Llega el otoño de la ansiedad
En los embriagadores días de la primavera, cuando Estados Unidos vacunaba a tres millones de personas al día, el presidente Joe Biden predijo un “verano de alegría”. Pero, entonces, la campaña de vacunación se estancó y la variante Delta alimentó una nueva ola de infecciones, hospitalizaciones y muertes.
No hay ningún misterio sobre por qué ha ocurrido esto: es político. Según una encuesta reciente de NBC, el 91% de quienes votaron por Biden se han vacunado, mientras que solo el 50% de quienes votaron por Trump lo han hecho. También lo podemos ver en el número de muertes: los estados demócratas se parecen más a Canadá o Alemania que a Florida o Texas.
Y, como podemos observar, además de matar a la gente, el resurgimiento del COVID-19 por motivos políticos también tiene consecuencias económicas.
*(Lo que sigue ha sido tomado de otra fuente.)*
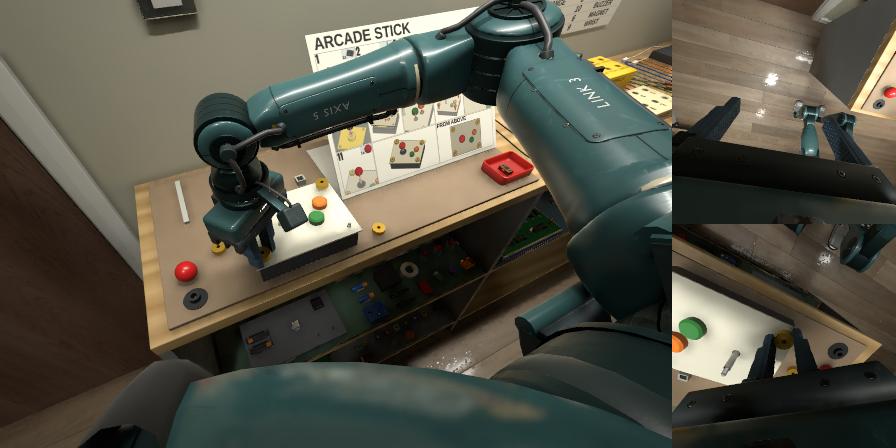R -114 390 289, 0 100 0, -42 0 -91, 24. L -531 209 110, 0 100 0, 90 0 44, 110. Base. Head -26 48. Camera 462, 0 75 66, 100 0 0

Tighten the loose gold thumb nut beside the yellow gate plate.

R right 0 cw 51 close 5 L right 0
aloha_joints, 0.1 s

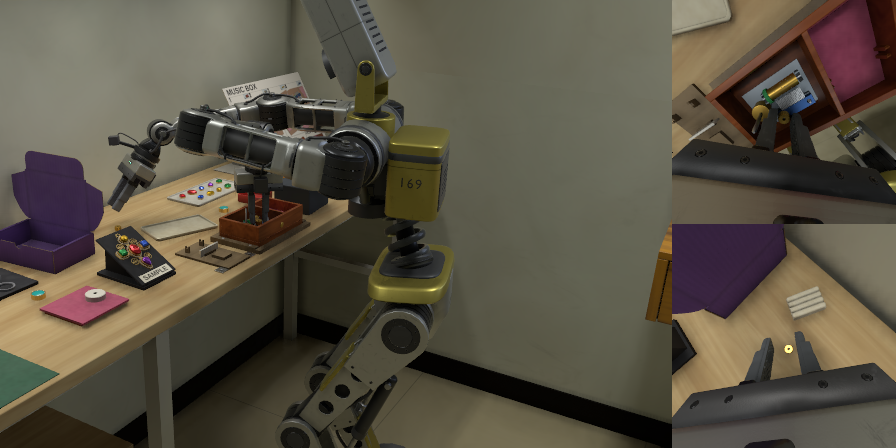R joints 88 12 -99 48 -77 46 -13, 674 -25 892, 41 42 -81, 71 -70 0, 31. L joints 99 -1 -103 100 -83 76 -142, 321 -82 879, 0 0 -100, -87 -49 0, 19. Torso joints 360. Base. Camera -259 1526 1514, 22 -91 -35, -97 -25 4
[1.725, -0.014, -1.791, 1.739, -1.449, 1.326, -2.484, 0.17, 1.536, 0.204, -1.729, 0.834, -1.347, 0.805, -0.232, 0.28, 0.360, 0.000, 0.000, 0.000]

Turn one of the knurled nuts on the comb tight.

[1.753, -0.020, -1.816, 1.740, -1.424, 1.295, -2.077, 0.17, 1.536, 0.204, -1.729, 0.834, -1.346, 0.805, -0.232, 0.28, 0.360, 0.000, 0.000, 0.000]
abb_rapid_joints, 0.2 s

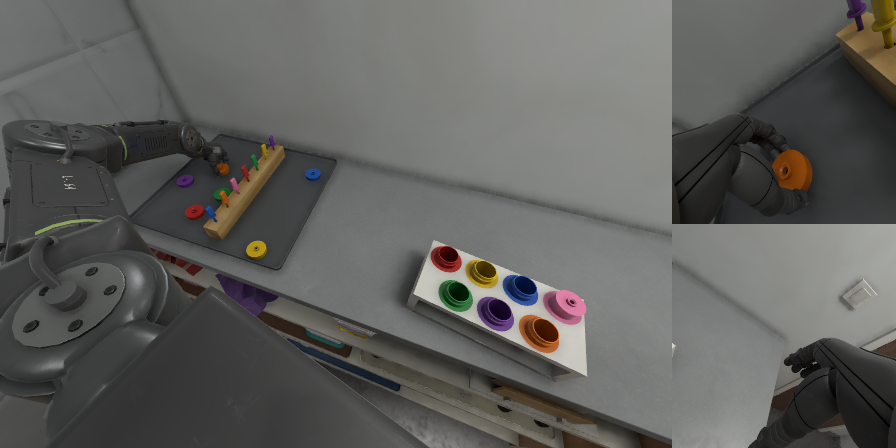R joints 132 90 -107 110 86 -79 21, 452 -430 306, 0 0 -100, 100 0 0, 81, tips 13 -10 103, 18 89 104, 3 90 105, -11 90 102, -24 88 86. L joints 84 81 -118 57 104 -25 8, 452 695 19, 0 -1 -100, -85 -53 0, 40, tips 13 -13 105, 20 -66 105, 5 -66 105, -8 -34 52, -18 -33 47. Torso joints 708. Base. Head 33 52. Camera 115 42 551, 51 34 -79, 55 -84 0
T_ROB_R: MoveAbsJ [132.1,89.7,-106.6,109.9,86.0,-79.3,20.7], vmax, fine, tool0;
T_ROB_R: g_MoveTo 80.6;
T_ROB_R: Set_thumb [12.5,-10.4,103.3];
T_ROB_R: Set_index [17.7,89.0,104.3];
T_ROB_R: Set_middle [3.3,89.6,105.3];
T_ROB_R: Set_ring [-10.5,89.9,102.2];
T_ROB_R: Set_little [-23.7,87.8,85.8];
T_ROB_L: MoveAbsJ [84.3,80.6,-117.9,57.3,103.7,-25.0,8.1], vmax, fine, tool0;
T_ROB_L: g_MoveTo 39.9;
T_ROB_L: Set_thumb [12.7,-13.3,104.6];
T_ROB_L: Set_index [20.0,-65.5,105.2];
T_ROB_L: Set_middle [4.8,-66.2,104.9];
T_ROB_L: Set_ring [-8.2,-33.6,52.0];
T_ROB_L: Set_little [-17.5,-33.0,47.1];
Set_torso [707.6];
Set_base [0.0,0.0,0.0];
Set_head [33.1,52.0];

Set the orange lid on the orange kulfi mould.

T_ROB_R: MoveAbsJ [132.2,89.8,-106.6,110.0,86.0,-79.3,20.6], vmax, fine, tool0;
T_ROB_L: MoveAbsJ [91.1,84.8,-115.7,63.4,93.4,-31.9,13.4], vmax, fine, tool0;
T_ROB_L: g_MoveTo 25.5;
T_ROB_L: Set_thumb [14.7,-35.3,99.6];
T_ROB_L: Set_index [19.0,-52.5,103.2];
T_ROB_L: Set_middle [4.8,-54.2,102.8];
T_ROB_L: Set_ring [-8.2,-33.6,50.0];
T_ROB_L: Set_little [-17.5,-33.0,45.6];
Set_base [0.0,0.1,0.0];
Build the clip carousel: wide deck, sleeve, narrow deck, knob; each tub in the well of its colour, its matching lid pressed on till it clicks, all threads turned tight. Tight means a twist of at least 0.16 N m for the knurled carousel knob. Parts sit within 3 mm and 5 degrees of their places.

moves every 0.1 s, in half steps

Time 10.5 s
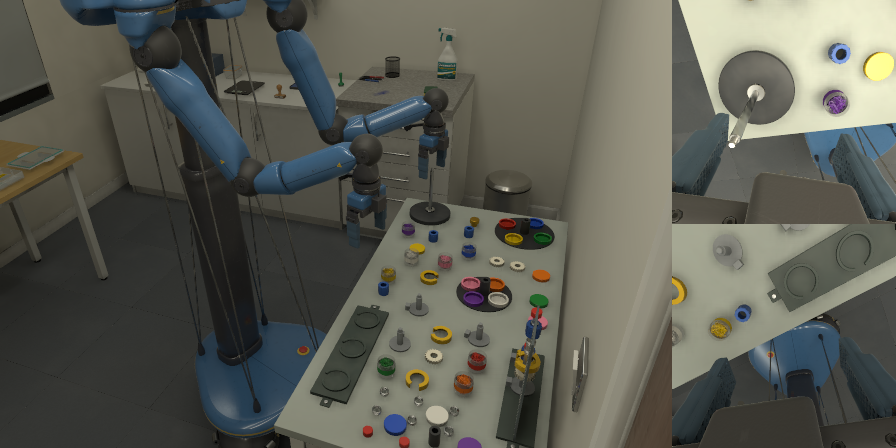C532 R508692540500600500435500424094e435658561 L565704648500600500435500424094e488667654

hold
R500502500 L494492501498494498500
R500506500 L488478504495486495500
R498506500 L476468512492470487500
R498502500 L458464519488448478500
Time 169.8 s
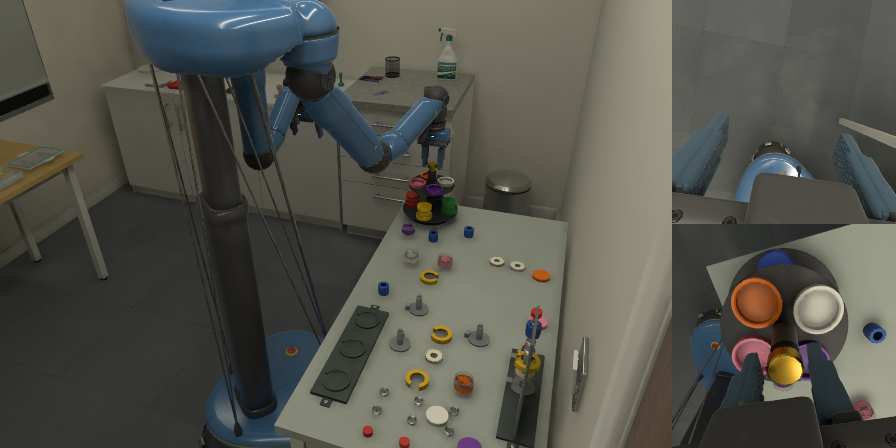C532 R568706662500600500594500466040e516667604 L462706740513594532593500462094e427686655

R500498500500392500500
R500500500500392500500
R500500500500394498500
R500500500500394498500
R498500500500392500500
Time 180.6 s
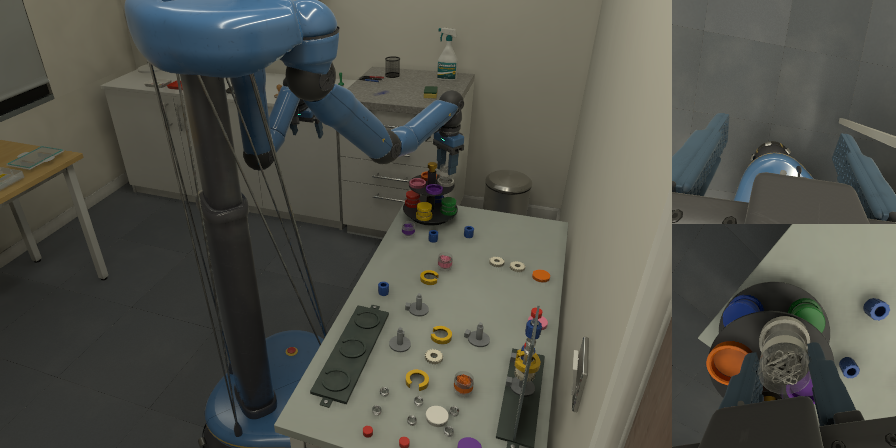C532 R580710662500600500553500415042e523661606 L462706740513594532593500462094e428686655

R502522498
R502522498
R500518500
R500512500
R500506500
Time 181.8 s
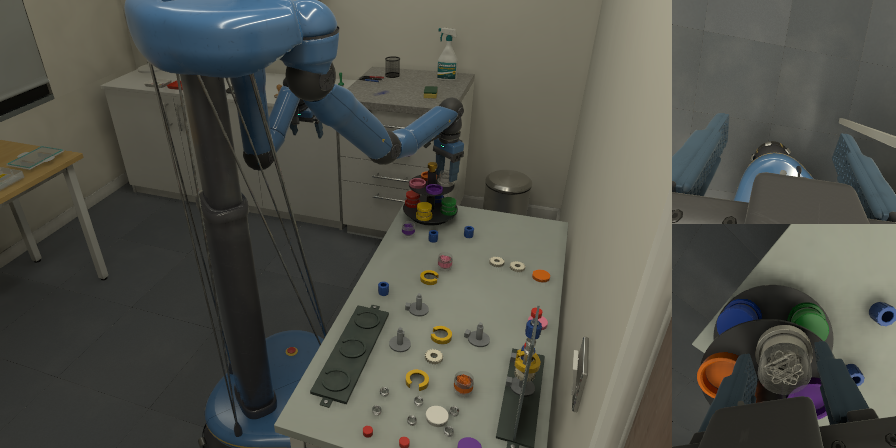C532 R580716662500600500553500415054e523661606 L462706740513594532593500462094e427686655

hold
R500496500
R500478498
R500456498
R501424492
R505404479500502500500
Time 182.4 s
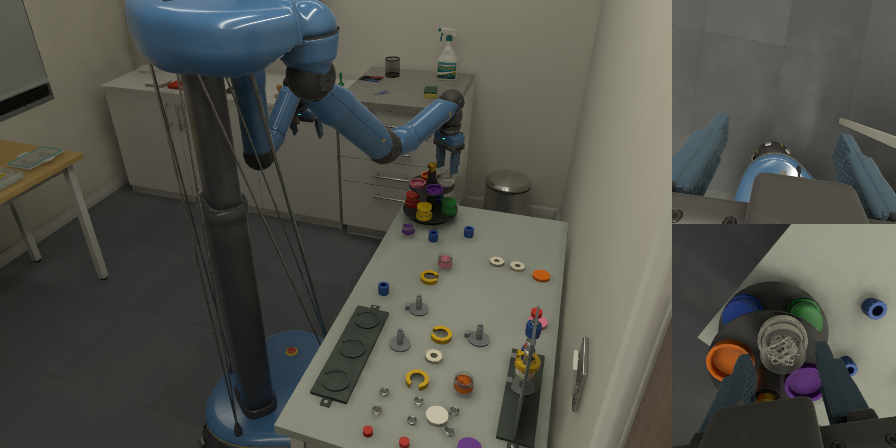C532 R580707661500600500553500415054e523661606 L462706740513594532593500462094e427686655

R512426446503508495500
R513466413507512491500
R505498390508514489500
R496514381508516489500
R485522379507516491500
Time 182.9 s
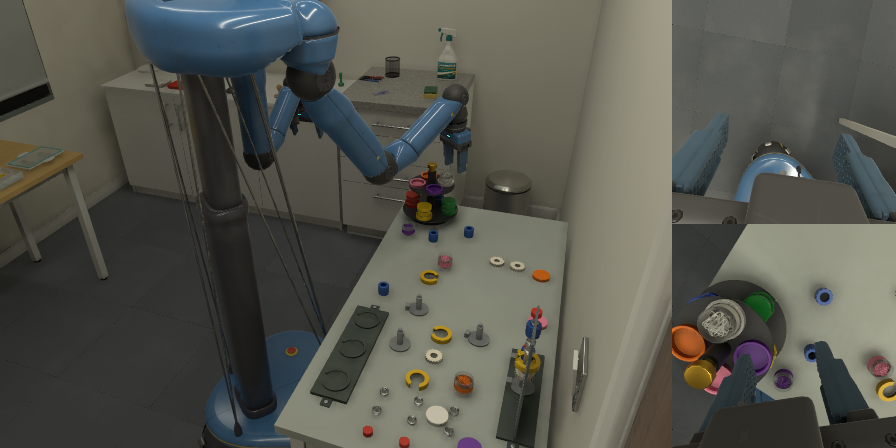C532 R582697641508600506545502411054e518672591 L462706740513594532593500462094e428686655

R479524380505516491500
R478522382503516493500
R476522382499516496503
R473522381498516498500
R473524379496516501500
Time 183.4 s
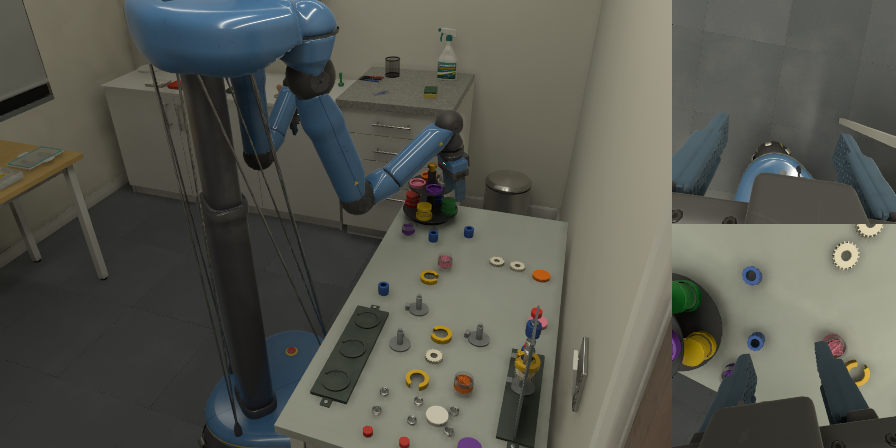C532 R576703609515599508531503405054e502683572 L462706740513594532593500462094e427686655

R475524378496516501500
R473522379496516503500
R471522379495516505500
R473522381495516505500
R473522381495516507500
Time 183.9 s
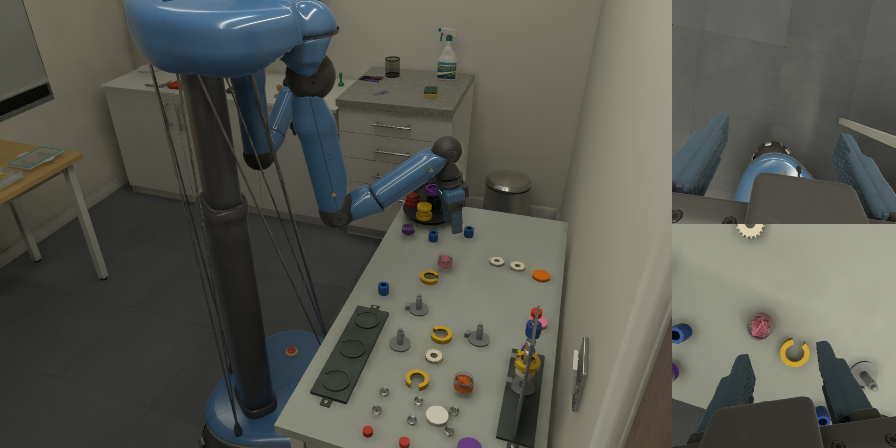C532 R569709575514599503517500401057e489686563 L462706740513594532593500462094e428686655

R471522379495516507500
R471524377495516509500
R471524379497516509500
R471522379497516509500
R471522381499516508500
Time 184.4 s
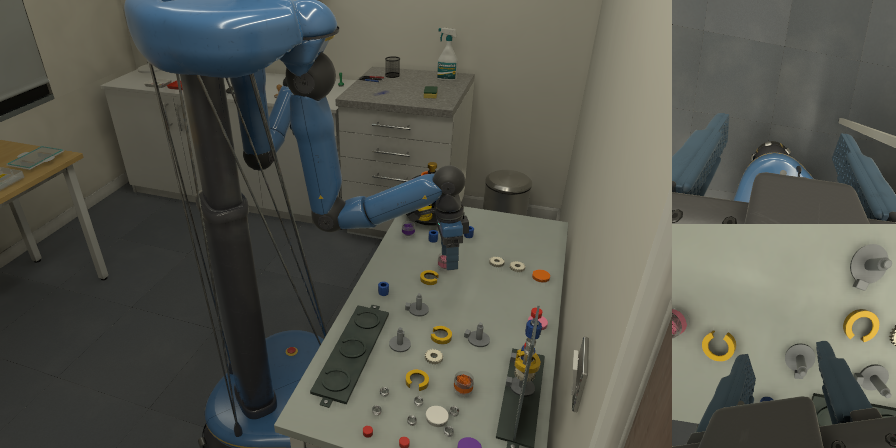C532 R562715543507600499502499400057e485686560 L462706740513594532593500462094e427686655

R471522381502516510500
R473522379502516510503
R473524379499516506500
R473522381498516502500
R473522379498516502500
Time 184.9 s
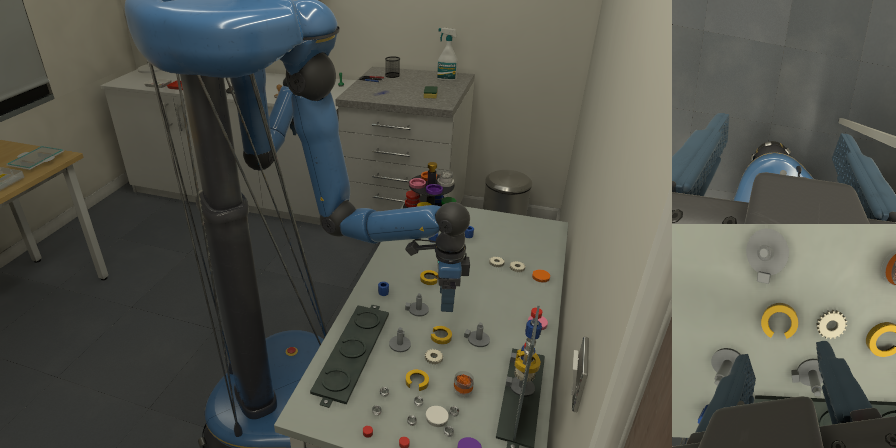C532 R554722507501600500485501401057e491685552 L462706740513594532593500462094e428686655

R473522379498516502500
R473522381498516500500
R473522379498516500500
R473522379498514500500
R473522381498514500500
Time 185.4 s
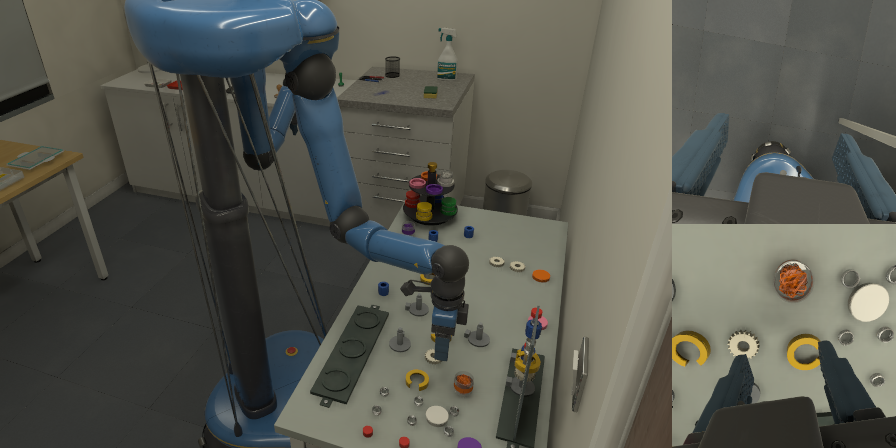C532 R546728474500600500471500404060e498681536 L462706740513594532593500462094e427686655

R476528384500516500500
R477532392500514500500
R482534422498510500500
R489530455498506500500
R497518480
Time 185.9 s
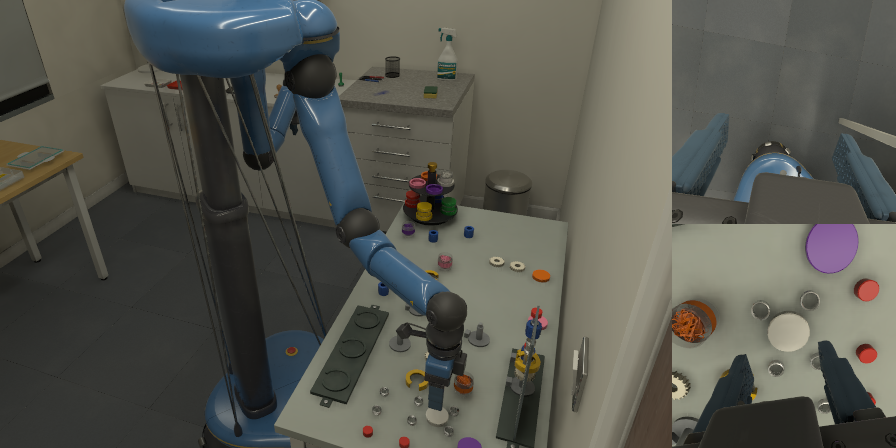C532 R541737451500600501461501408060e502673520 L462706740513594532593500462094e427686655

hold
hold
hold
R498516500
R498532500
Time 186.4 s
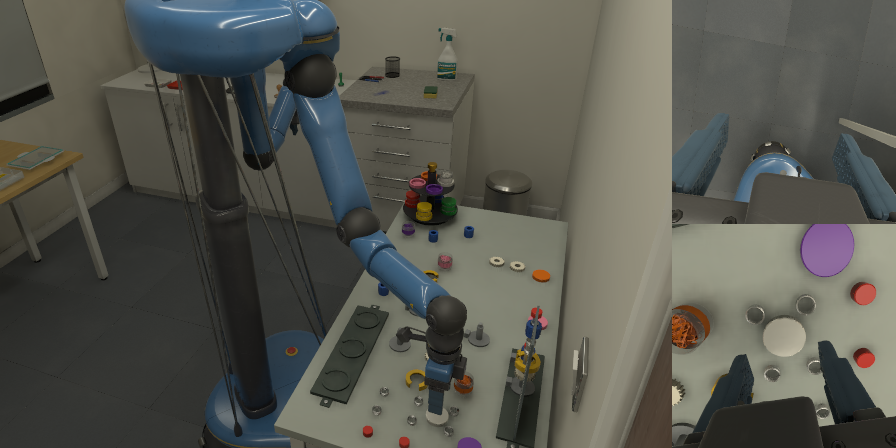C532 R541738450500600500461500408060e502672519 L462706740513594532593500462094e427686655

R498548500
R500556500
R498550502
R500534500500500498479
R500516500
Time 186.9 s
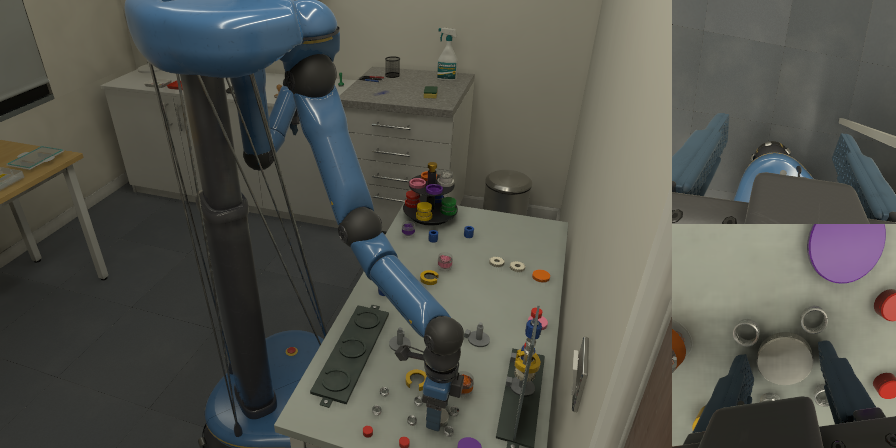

El informe de empleo de agosto no fue terrible (la recuperación no se ha estancado), pero sí fue decepcionante. Y aunque, como siempre, hubo cierta controversia sobre lo que nos indican las cifras exactamente, y algunos economistas laborales se opusieron a que se tratara de una historia estrictamente relacionada con la variante Delta, la mejor apuesta es que el resurgimiento del virus fue el mayor factor de la decepción, ya que la gente redujo sus salidas a comer, sus viajes, etcétera.
El impacto económico no parece tan grave como el que experimentamos en las primeras olas de la pandemia. Esa es la buena noticia. La mala noticia es que en esas olas anteriores, Estados Unidos hizo un trabajo increíblemente bueno para ayudar a quienes padecían las consecuencias económicas. En esta ocasión no es así.
Dado el historial de Estados Unidos de no ayudar a los necesitados, nuestra respuesta inicial a la pandemia fue casi un milagro: subsidios por desempleo generosos, cheques para la mayoría de los hogares, la extensión de otras prestaciones. ¿Por qué fue posible esto en términos políticos? En parte, creo, porque al principio incluso muchos conservadores veían el desempleo ocasionado por la pandemia como un acto de Dios, no como una falta personal de los desempleados. En parte, también, los progresistas tenían ideas sobre qué hacer, mientras que el gobierno de Trump y sus aliados no tenían ni idea.
En todo caso, el resultado fue extraordinario: a pesar de la enorme pérdida de empleos, la pobreza se redujo.
No obstante, el más importante de los programas de alivio de la pandemia, las prestaciones mejoradas por desempleo, ya expiró y no hay posibilidades de renovación, dadas las brutales divisiones políticas y el regreso de los republicanos a su opinión de que ayudar a los desempleados los vuelve holgazanes. Si hubiéramos tenido el verano de alegría que nos prometieron, esto no sería tan malo. Pero el estancamiento de la campaña de vacunación provocó el resurgimiento del virus que está frenando la economía.
Ahora bien, el otoño pasado hubo una interrupción en la mejora de las prestaciones por desempleo y, en su mayor parte, las familias salieron adelante. Muchos habían acumulado ahorros en 2020 y esto les sirvió de ayuda hasta que se restablecieron las prestaciones en diciembre. Y tal vez, solo tal vez, esto no salga tan mal. Los datos apuntan a que la ola Delta está remitiendo y que el vigoroso crecimiento del empleo puede reanudarse a tiempo para rescatar a los desempleados.
Pero tal vez no. La política ya nos ocasionó una tragedia completamente innecesaria: miles de muertes evitables a pesar de la fácil disponibilidad de vacunas que salvan vidas. Y puede que además estemos a punto de sufrir una tragedia económica gratuita.
Paul Krugman es premio Nobel de Economía y columnista de The New York Times.